As polarization deepens, the middle ground disappears.

There is no such thing as “middle forces” in the emerging strategic confrontation. The battle lines are being drawn beyond personal and factional allegiances. Partisan identification has crept into ethnolinguistics lines.

This administration has completely mishandled the evolution of the BARMM, for instance. There seems to be a resurgence of discontent among Muslim Filipinos.

The liberal and leftwing forces ceased to be independent political forces. Sensing the inability of the pro-Marcos coalition to ensure its factional perpetuation, leading personalities from these groups now imagine they could colonize the Marcos political machinery and use it to break into power. Opportunism has deep roots in Filipino politics.

The 1987 Constitution prescribed a multi-party system superimposed on a presidential system with a bicameral legislature. We ended up with a chaotic political system with no effective political parties. Instead of having mechanisms for aggregating interests and espousing strategic policy directions, we ended up with personality-centered factional alliances. We lost the ability to cultivate a competent political class and a system that enabled the cultivation of statesmen.

As a consequence, our elections were driven by money and name-recall. The short three-year electoral cycle meant that we were constantly on campaign mode. This encouraged the primacy of money politics and celebrity-driven elections.

There was no predictability in our electoral system. Neither was there any capacity for policy continuity. Every administration tried to discredit its predecessor and ensure its continuity. Politics ran on the least common denominator. Administrations relied on endless subsidies to buy popular support and avoided sound policy options that required short-term pain. The short electoral cycle reduced everything to cosmetic responses that did not address long-term trends.

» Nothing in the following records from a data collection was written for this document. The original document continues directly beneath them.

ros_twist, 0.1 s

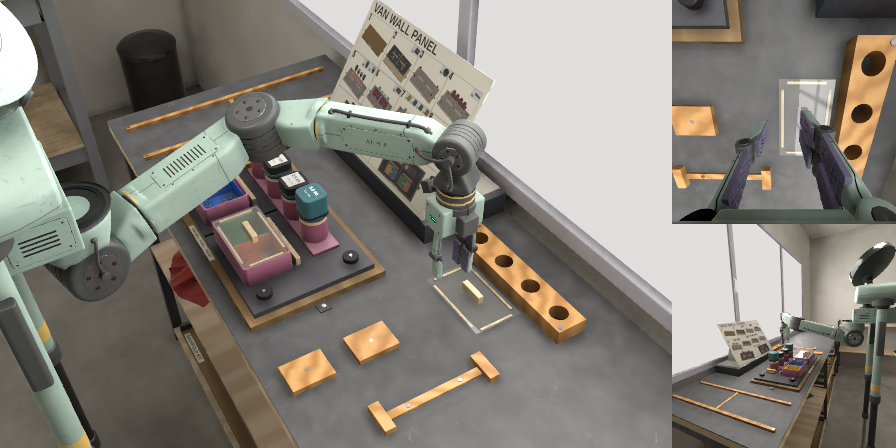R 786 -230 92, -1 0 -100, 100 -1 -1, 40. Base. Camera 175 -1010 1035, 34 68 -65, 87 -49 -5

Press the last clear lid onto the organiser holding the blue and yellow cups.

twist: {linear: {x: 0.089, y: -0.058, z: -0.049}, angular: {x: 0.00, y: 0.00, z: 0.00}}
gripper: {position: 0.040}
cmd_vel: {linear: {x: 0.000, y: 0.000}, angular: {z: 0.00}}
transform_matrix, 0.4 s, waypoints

The very design of our electoral politics undermined any possibility for strategic governance. It is a basic design flaw. But every effort at redesigning our constitutional format was resisted for decades. The 1987 Constitution itself militated against reform. We are trapped in a failed constitutional system that breeds all the evils that blight our politics.

From the very beginning, the BBM administration tried to ensure its perpetuation. The acknowledged successor was the president’s cousin, who was installed as Speaker to better ensure retail politics was kept in line.

We know what happened to this political project of perpetuation. The money for public works was looted with impunity. The loot was widely distributed across the political class to ensure loyalty. The agenda of governance was subordinated to the pursuit of factional continuity.

Instead of impressing the public, the misshapen political agenda produced public disenchantment. The former Speaker is seen as a rogue. Satisfaction ratings for the President is deep under water. The President’s activities are defined principally by his public relations team in the absence of any strategic program of government.

The Marcos circle has become so unpopular, the agenda of perpetuation becomes untenable. As power-wielder, the President subsists from one opinion poll to the next. No one is managing the macro-economy.

No one wants to speak about it, but we are likely to suffer ratings downgrades. We have hit the limits of our fiscal space. The economy will continue to bite.